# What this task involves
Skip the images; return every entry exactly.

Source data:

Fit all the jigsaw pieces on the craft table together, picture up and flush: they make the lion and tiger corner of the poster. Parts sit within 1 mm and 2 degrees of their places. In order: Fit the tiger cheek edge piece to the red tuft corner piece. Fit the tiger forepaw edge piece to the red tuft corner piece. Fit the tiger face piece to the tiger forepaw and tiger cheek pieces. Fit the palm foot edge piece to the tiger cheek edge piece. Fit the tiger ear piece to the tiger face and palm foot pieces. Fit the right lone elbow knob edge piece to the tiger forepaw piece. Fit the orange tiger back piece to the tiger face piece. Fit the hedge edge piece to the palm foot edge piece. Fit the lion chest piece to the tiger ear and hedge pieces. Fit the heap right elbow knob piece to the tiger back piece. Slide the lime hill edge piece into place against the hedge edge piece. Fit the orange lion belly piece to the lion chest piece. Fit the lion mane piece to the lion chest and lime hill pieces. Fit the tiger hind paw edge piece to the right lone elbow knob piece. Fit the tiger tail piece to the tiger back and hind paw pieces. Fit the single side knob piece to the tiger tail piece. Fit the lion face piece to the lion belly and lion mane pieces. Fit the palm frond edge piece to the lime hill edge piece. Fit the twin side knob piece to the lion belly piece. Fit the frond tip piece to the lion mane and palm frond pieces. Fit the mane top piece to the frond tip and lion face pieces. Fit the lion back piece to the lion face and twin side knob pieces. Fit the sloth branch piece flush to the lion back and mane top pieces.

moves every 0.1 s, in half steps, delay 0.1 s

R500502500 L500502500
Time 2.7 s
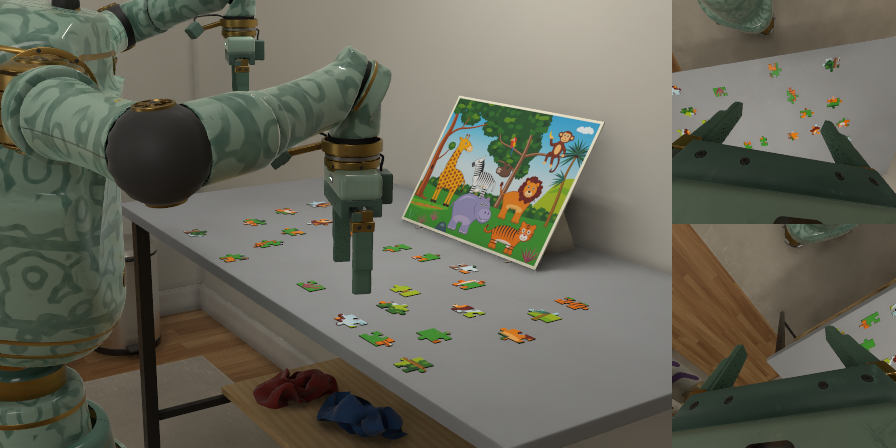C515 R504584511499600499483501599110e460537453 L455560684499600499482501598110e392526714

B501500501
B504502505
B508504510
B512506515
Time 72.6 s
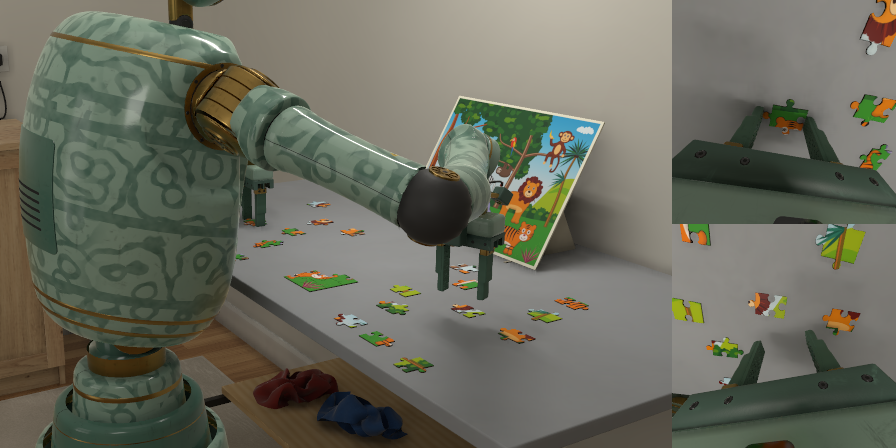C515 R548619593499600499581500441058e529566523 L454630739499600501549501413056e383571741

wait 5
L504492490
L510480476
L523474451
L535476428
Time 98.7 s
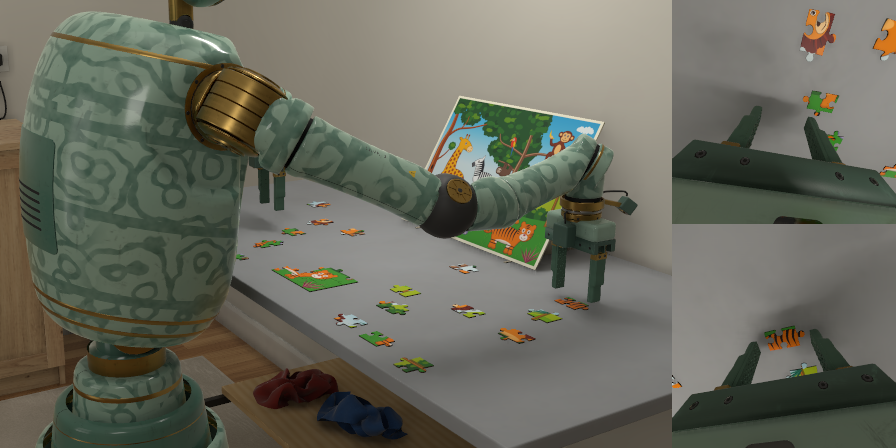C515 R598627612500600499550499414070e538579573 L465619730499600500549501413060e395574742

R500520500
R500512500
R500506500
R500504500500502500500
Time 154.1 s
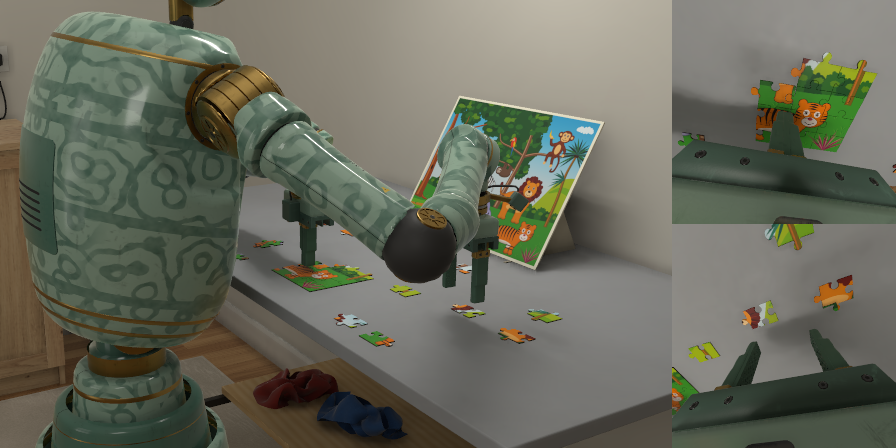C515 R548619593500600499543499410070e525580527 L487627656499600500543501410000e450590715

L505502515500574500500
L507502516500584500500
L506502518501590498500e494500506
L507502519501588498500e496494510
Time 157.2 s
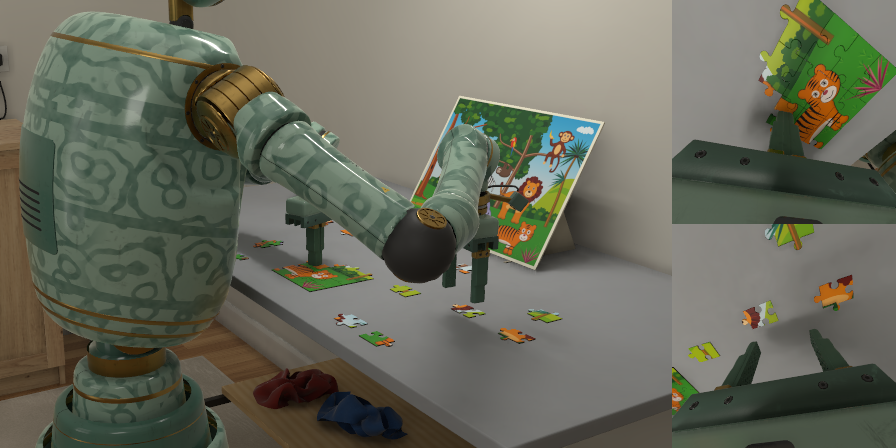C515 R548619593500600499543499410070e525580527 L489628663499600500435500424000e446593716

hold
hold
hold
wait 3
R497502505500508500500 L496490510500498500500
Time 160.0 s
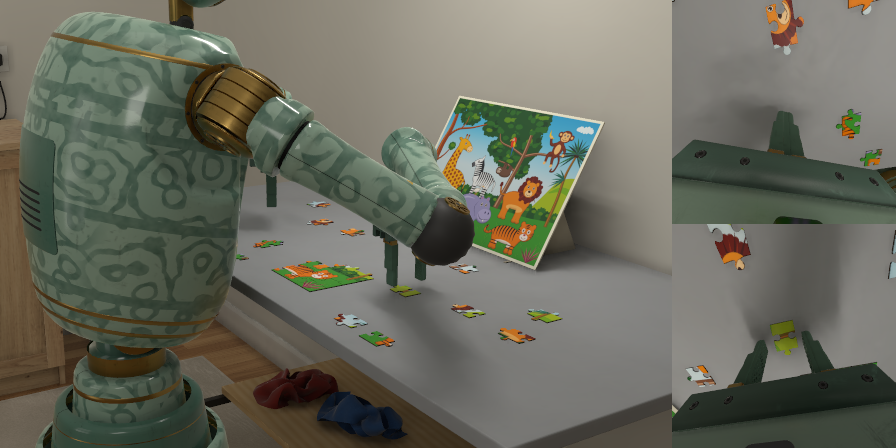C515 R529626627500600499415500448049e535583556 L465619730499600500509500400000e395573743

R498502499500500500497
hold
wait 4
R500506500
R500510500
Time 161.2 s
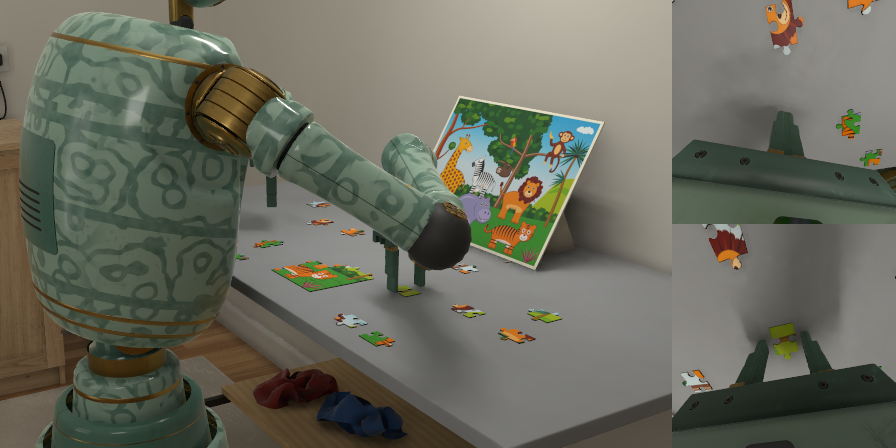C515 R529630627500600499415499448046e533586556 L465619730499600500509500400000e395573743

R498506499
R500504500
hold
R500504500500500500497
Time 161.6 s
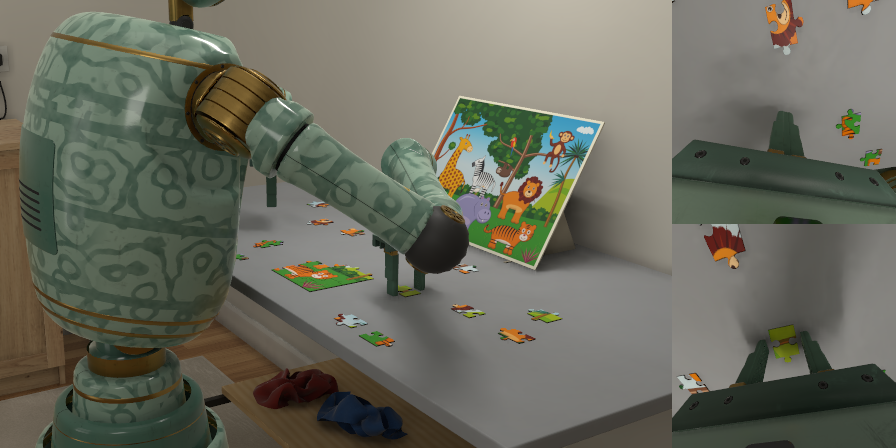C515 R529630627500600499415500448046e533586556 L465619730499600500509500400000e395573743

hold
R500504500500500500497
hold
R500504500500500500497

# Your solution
Fit all the jigsaw pieces on the craft table together, picture up and flush: they make the lion and tiger corner of the poster. Parts sit within 1 mm and 2 degrees of their places. In order: Fit the tiger cheek edge piece to the red tuft corner piece. Fit the tiger forepaw edge piece to the red tuft corner piece. Fit the tiger face piece to the tiger forepaw and tiger cheek pieces. Fit the palm foot edge piece to the tiger cheek edge piece. Fit the tiger ear piece to the tiger face and palm foot pieces. Fit the right lone elbow knob edge piece to the tiger forepaw piece. Fit the orange tiger back piece to the tiger face piece. Fit the hedge edge piece to the palm foot edge piece. Fit the lion chest piece to the tiger ear and hedge pieces. Fit the heap right elbow knob piece to the tiger back piece. Slide the lime hill edge piece into place against the hedge edge piece. Fit the orange lion belly piece to the lion chest piece. Fit the lion mane piece to the lion chest and lime hill pieces. Fit the tiger hind paw edge piece to the right lone elbow knob piece. Fit the tiger tail piece to the tiger back and hind paw pieces. Fit the single side knob piece to the tiger tail piece. Fit the lion face piece to the lion belly and lion mane pieces. Fit the palm frond edge piece to the lime hill edge piece. Fit the twin side knob piece to the lion belly piece. Fit the frond tip piece to the lion mane and palm frond pieces. Fit the mane top piece to the frond tip and lion face pieces. Fit the lion back piece to the lion face and twin side knob pieces. Fit the sloth branch piece flush to the lion back and mane top pieces.

moves every 0.1 s, in half steps, delay 0.1 s

R500502500 L500502500
Time 2.7 s
C515 R504584511499600499483501599110e460537453 L455560684499600499482501598110e392526714

B501500501
B504502505
B508504510
B512506515
Time 72.6 s
C515 R548619593499600499581500441058e529566523 L454630739499600501549501413056e383571741

wait 5
L504492490
L510480476
L523474451
L535476428
Time 98.7 s
C515 R598627612500600499550499414070e538579573 L465619730499600500549501413060e395574742

R500520500
R500512500
R500506500
R500504500500502500500
Time 154.1 s
C515 R548619593500600499543499410070e525580527 L487627656499600500543501410000e450590715

L505502515500574500500
L507502516500584500500
L506502518501590498500e494500506
L507502519501588498500e496494510
Time 157.2 s
C515 R548619593500600499543499410070e525580527 L489628663499600500435500424000e446593716

hold
hold
hold
wait 3
R497502505500508500500 L496490510500498500500
Time 160.0 s
C515 R529626627500600499415500448049e535583556 L465619730499600500509500400000e395573743

R498502499500500500497
hold
wait 4
R500506500
R500510500
Time 161.2 s
C515 R529630627500600499415499448046e533586556 L465619730499600500509500400000e395573743

R498506499
R500504500
hold
R500504500500500500497
Time 161.6 s
C515 R529630627500600499415500448046e533586556 L465619730499600500509500400000e395573743

hold
R500504500500500500497
hold
R500504500500500500497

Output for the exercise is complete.